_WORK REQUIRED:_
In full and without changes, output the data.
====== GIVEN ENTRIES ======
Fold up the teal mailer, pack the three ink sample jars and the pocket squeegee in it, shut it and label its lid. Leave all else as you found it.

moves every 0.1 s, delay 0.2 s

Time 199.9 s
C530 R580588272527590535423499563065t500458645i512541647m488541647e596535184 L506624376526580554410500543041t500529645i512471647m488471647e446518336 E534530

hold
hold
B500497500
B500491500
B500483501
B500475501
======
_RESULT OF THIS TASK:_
Fold up the teal mailer, pack the three ink sample jars and the pocket squeegee in it, shut it and label its lid. Leave all else as you found it.

moves every 0.1 s, delay 0.2 s

Time 199.9 s
C530 R580588272527590535423499563065t500458645i512541647m488541647e596535184 L506624376526580554410500543041t500529645i512471647m488471647e446518336 E534530

hold
hold
B500497500
B500491500
B500483501
B500475501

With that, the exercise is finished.